Vamos ser honestos, não precisa esconder, com toda certeza você já passou por incômodos deste tipo. É… aqueles trágicos ou cômicos efeitos colaterais, desde coisas sérias prejudicando o organismo ou aqueles “puns” e bocejos em horas impróprias, vômitos, dores malditas de barriga e de cabeça, ou àquele remédio indicado pela sua amiga(o), que para ela(e) funcionou em dois minutos como uma fórmula mágica  e para você não resolveu nada.

É! São inúmeras as variáveis da relação alimento/ remédio e bem estar, não é mesmo? Agora, vamos pensar em um outro tipo de bem estar: o da alma (existencial)¹! Este, acontece junto ao mundo, no relacionamento com as pessoas, afinal, relações humanas nos definem e evidenciam o bom e mal que experimentamos na vida.

Mas Aí, talvez você se pergunte: “- Como as relações influenciam ou “determinam” a forma como lido com a minha vida? Eu sou uma pessoa autêntica, que negócio é este, eu me conheço e não me deixo influenciar tão fácil!” Mas a questão é o seguinte: ninguém está preso em si, impenetrável, é claro, cada um tem características peculiares, mas nada disso vem ou se mantém em uma cápsula, fechado ou passível de sempre ser controlado racionalmente.

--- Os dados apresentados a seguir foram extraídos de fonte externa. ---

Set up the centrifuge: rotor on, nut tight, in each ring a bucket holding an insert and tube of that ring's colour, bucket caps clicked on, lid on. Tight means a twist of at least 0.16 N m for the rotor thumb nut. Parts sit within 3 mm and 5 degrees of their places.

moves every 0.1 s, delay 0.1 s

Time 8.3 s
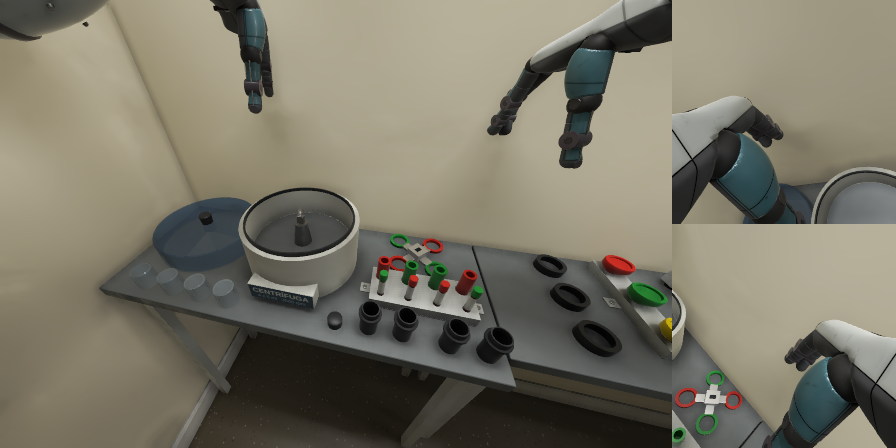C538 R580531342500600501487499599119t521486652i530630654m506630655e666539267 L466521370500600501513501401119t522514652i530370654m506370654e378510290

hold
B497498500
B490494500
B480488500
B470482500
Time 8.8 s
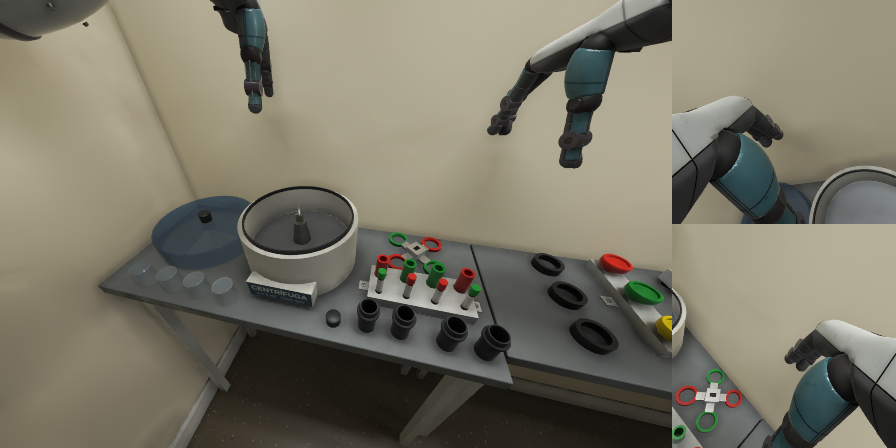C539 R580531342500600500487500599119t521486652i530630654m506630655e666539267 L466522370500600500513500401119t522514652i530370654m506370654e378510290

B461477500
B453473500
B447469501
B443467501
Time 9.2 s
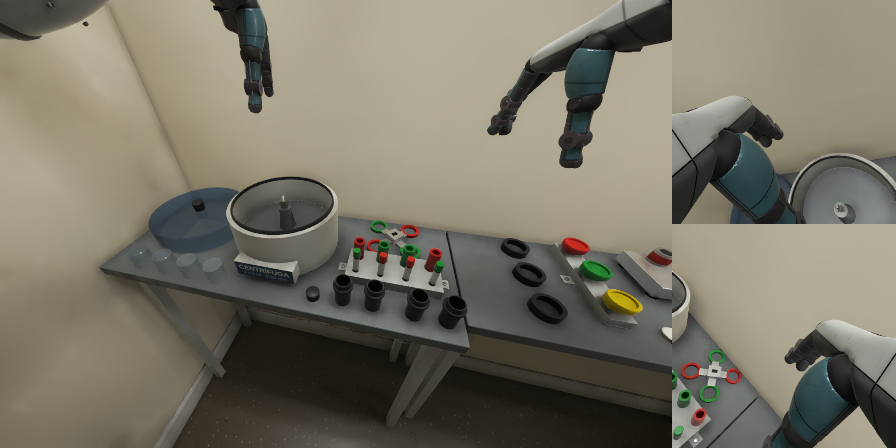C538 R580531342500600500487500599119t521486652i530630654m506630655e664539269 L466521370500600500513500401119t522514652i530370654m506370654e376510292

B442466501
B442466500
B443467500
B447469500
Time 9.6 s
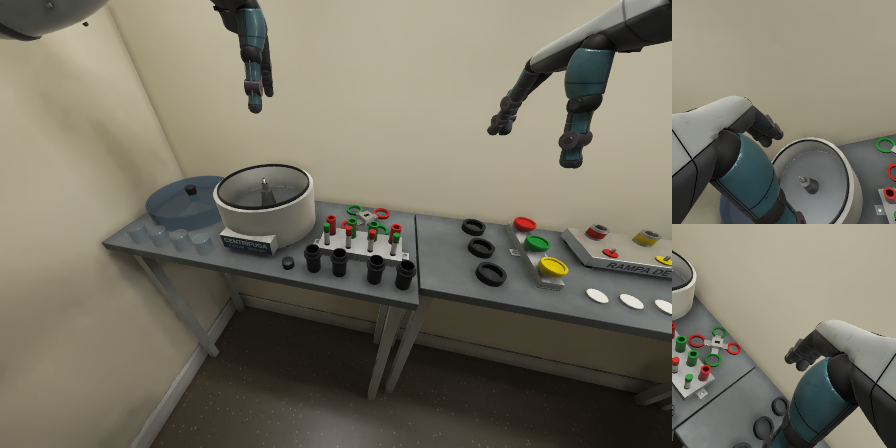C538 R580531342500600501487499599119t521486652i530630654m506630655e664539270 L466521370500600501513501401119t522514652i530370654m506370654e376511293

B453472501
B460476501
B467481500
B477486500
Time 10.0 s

Todos, somos de uma família de origem, de amizades, comunidades, cultura, de redes de ensinamentos e estas variáveis nos atravessam, nos moldam e nos fazem ser ao longo da vida de um jeito ou de outro, antes mesmo de termos condições de querermos decidir algo.

O fato de sermos pessoas em uma série de relações na vida implica que somos afetados, mas também afetamos o nosso entorno, a questão então é que a qualidade ou não das relações ao qual você e eu vivemos determina o tipo de pessoa que nos tornamos. Você se lembra dos efeitos positivos e negativos dos alimentos e remédios? Então, as relações também cumprem com seus propósitos ou geram efeitos colaterais. Uma dica?E eu acho que você deveria levar a sério esta afirmação.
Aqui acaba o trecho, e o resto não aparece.